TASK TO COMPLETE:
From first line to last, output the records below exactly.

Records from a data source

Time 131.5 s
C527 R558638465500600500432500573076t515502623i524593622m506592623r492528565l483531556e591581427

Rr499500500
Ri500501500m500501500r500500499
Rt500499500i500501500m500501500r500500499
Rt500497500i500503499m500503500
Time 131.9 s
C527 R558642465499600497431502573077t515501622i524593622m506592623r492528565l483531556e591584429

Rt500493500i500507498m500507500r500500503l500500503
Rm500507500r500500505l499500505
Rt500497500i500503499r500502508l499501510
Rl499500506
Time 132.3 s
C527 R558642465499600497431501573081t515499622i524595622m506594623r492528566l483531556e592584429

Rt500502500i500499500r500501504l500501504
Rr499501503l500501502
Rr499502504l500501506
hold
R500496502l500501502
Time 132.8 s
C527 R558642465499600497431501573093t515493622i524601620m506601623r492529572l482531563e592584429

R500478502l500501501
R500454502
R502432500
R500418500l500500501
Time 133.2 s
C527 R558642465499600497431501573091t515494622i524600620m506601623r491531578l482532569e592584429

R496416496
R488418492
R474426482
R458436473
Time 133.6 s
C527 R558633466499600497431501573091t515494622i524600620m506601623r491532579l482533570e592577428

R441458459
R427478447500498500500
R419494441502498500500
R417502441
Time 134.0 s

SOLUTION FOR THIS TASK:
Time 131.5 s
C527 R558638465500600500432500573076t515502623i524593622m506592623r492528565l483531556e591581427

Rr499500500
Ri500501500m500501500r500500499
Rt500499500i500501500m500501500r500500499
Rt500497500i500503499m500503500
Time 131.9 s
C527 R558642465499600497431502573077t515501622i524593622m506592623r492528565l483531556e591584429

Rt500493500i500507498m500507500r500500503l500500503
Rm500507500r500500505l499500505
Rt500497500i500503499r500502508l499501510
Rl499500506
Time 132.3 s
C527 R558642465499600497431501573081t515499622i524595622m506594623r492528566l483531556e592584429

Rt500502500i500499500r500501504l500501504
Rr499501503l500501502
Rr499502504l500501506
hold
R500496502l500501502
Time 132.8 s
C527 R558642465499600497431501573093t515493622i524601620m506601623r492529572l482531563e592584429

R500478502l500501501
R500454502
R502432500
R500418500l500500501
Time 133.2 s
C527 R558642465499600497431501573091t515494622i524600620m506601623r491531578l482532569e592584429

R496416496
R488418492
R474426482
R458436473
Time 133.6 s
C527 R558633466499600497431501573091t515494622i524600620m506601623r491532579l482533570e592577428

R441458459
R427478447500498500500
R419494441502498500500
R417502441
Time 134.0 s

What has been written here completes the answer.